Because backslash suppresses the special meaning of metacharacters, backslash itself is special. To match a backslash literally, use double backslashes in SQL patterns or quadruple backslashes in regular expressions:

mysql> SELECT c, c LIKE '\\', c REGEXP '\' FROM metachar;
+------+-------------+-----------------+
| c    | c LIKE '\\' | c REGEXP '\\\\' |
+------+-------------+-----------------+
| %    |           0 |               0 |
| _    |           0 |               0 |
| .    |           0 |               0 |
| ^    |           0 |               0 |
| $    |           0 |               0 |
| \    |           1 |               1 |
+------+-------------+-----------------+

It’s even worse trying to figure out how many backslashes to use when you’re issuing a query from within a program. It’s more than likely that backslashes are also special to your programming language, in which case you’ll need to double each one.

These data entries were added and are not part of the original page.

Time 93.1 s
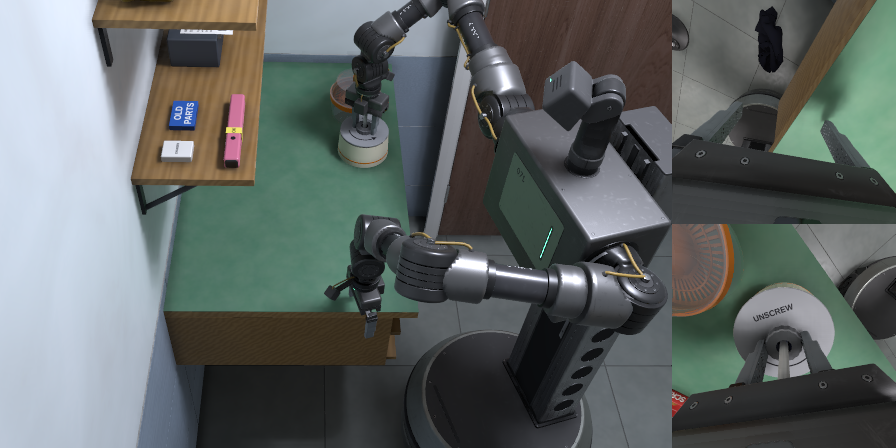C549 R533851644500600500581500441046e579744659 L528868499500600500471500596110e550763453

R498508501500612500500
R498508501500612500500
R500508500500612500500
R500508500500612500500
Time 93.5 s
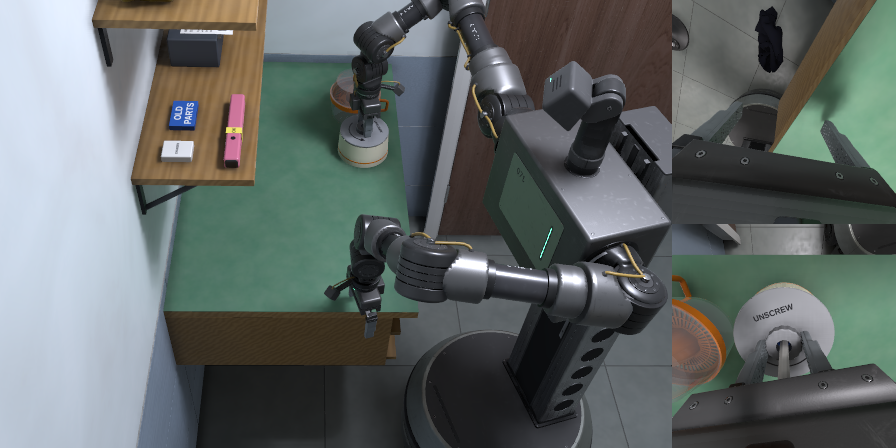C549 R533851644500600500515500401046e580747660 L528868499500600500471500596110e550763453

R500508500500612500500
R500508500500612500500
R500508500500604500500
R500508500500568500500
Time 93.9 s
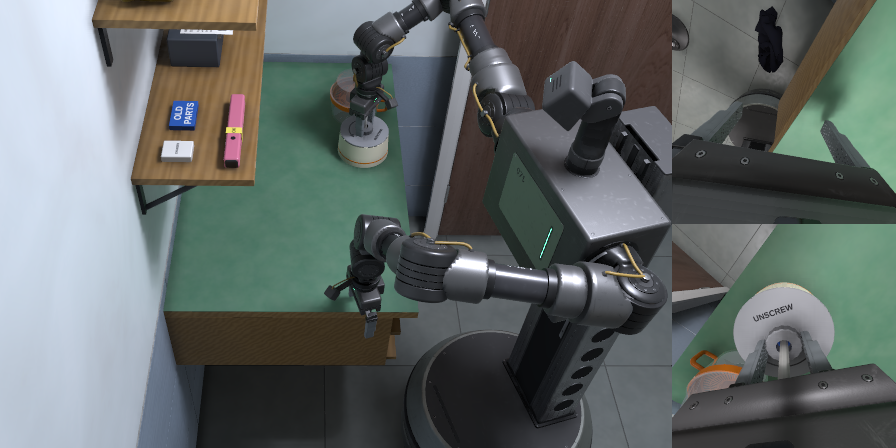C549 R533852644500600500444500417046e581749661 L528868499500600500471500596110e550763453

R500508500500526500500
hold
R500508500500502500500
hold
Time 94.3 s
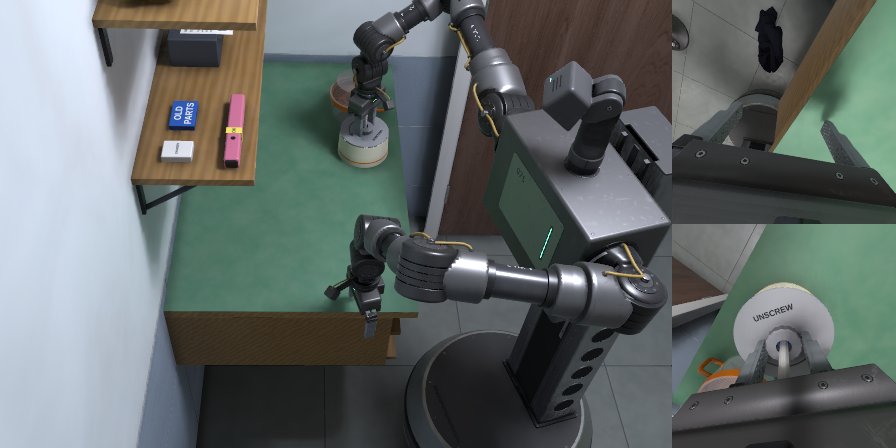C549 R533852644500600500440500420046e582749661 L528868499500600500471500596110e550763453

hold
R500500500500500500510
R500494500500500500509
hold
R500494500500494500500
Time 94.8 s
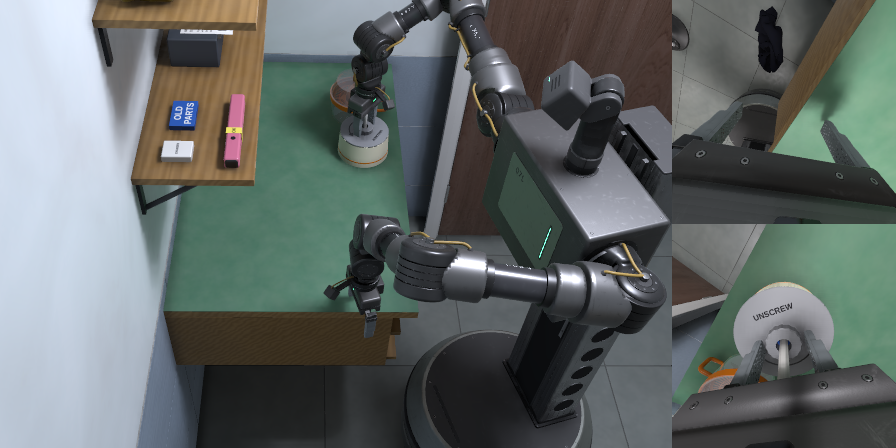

Within a character class, use these marks to include literal instances of the following class constructor characters:

  • To include a literal ] character, list it first.

  • To include a literal - character, list it first or last.

  • To include a literal ^ character, list it somewhere other than as the first character.

  • To include a literal \ character, double it.